It is postulated that the acceleration noise level should be a function of the power to weight ratio
of the vehicle, as the ability to accelerate and decelerate is also limited by this ratio. To date no
tests have been performed to specifically address this issue, although limited test results in the
HDM-4 study (Greenwood and Bennett, 1995a and 1996) suggest that this may be the case.
The accelerations recorded have to date been found to not follow a strictly Normal Distribution.
The deceleration tail of the distribution is in general longer than the acceleration tail. As most
vehicles have a better breaking ability than they do acceleration ability, this finding is not
unexpected. However, to date it has been considered that the variation between the collected
data and a true normal distribution are sufficiently low to allow the data to be assumed to be
normal.
THE SIMULATION PROGRAM
A simulation program has been written in Visual Basic 5.0 to simulate a number of vehicles
(typically 1,000) driving along a section of road. Every second an acceleration value is
randomly selected based on the current predicted acceleration noise level. The speed of the
vehicle and the acceleration are then used to predict the fuel consumed during the second. The
initial speed of the vehicle is randomly generated based on a mean speed and a coefficient of
variation in speeds.
After the simulated vehicle has travelled a sufficient distance (typically 1 km) the current
vehicle speed is compared to the initial speed of the vehicle. The simulation is continued until
these two speeds are equal.
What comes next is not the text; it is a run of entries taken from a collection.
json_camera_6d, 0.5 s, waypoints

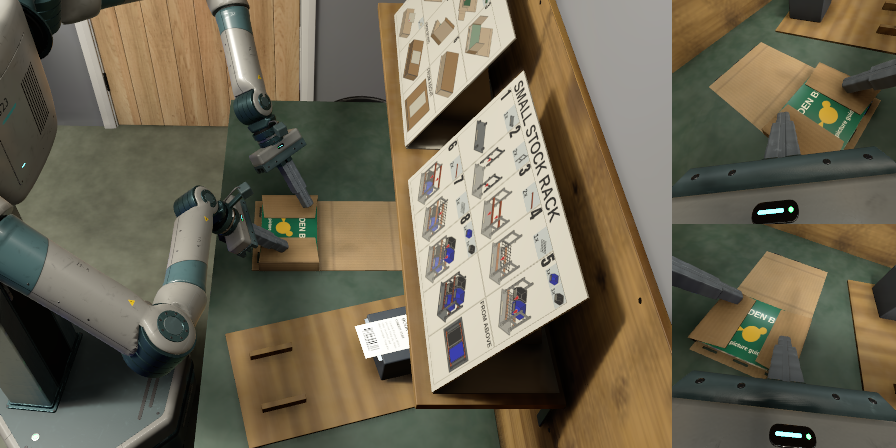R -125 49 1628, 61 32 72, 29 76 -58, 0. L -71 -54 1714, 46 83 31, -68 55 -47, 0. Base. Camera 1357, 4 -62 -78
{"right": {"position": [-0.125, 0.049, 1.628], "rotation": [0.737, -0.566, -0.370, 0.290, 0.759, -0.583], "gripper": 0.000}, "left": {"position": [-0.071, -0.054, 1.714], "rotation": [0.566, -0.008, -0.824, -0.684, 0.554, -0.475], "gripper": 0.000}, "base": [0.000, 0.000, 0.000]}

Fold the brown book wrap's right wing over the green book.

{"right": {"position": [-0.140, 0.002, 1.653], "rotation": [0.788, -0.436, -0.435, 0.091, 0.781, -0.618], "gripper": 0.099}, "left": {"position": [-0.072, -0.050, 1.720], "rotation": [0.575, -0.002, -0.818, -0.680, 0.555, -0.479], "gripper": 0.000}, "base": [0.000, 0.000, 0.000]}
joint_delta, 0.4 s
The total fuel consumed within the simulation run is then compared
to that which would have occurred if the vehicle had travelled the same distance at a steady
speed equal to its initial value.
The ratio of the congested to steady-state fuel consumption is termed the fuel consumption ratio
or DFUEL. Figure 4 illustrates the variation in the fuel consumption ratio with differing mean
speeds and acceleration noise levels for a passenger car.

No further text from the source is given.